The next day was Monday and after an early morning meeting at Tabitha we travelled out to the countryside to help build our first house. The concrete foundations and supporting pillars were in place and we had to complete the floors walls and roof by nailing wooden boards into place (corrugated aluminium for the roof). I’m not exactly sure when we started although I believe we breakfasted at 7 am, anyway, the last nail went in at 6 pm so it was a long, long, hot day. Jan made us all dunk our heads in cold water at regular intervals which made me think of John the Baptist.

On the Tuesday we completed a smaller house in the slums of the capital. The first house was out in the country, very rural, they had extensive fields of fruit trees and vegetables with irrigation from the river. It was easy to believe that people (indeed ourselves) could be happy in such a setting and not miss our creature comforts all that much (!). However, you couldn’t possibly kid yourself that living and raising a family in the slums of Phnom Penh would be a romantic adventure of any kind. The family we built for had the clothes they stood up in and that was about it. The average life expectancy in these slums was about 35 and the infant mortality rate was 50%.

Angkor Wat
On Wednesday morning we took a local flight up to Siem Reap which is at the far end of Lake Tonle Sap from Phnom Penh (look it up on Encarta if you don’t believe me). We were met at the airport by Annie who works for Tabitha in the area and a local minibus driver called Seng (hope I spelt it right).

Both these people were wonderful hosts over the next three days and gave us every bit of help that they could to make our stay pleasant and interesting. the hotel at Siem Reap (the Goldianna) was new and well-equipped. Siem Reap is a very pleasant country town and is the gateway to the ruins of the Khmer Kingdom at Angkor inhabited between 802 and 1431 (give or take a year or two).

Nobody is quite sure why this great city was built here it seems, but it is known that this great empire depended upon the Tonle Sap Lake as a source of water for irrigation of rice paddies and for fish.
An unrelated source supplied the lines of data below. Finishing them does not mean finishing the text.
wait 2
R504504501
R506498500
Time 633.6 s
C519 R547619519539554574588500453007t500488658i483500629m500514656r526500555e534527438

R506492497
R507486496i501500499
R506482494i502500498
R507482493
Food was in surplus and this made the empire rich. The lake is unusual in that it occupies a vastly different area in the dry and monsoon season. During the monsoon it fills to the brim and then, when the rain stops, it shrinks to a fraction of its original size, fish are concentrated in the water (as much as 10 tons of fish per sq km of lake water) which makes them relatively easy to catch. Indeed, some fish get caught in the vegetation as the waters recede and can simply be picked up without any nets at all!

Some of the party (including Hania and I) got up at 5:30 am to see the sunrise over the Bayon (above).

What’s left for us to see are a series of truly spectacular ruins of which the most famous are Angkor Wat itself. the building is huge and surrounded by a moat which is, perhaps, the width of the Thames at Richmond and, in my estimation, 2-3 kilometres on a side – all man made needless to say. The three main towers at Angkor along with many courtyards and other buildings still stand are easily the most impressive archaeological remains I have ever seen. Nearby is the city of Angkor Thom (translated as Great City) which is a walled city of 9 sq km and estimated to have held a population of 100,000 people.

This is a magically creepy place (especially by early morning light) of 54 towers, each of which has four enigmatically smiling faces carved upon it – it has to be seen to be believed. We watched the light grow upon its walls and the monks came to tidy up the shrines and get ready for the pilgrims of the day to present incense sticks at the Buddhist shrines and make their devotions. That day we also saw the ruins of the city and several temples including one (Ta Prohm) which is largely overgrown by giant Banyan and other jungle trees.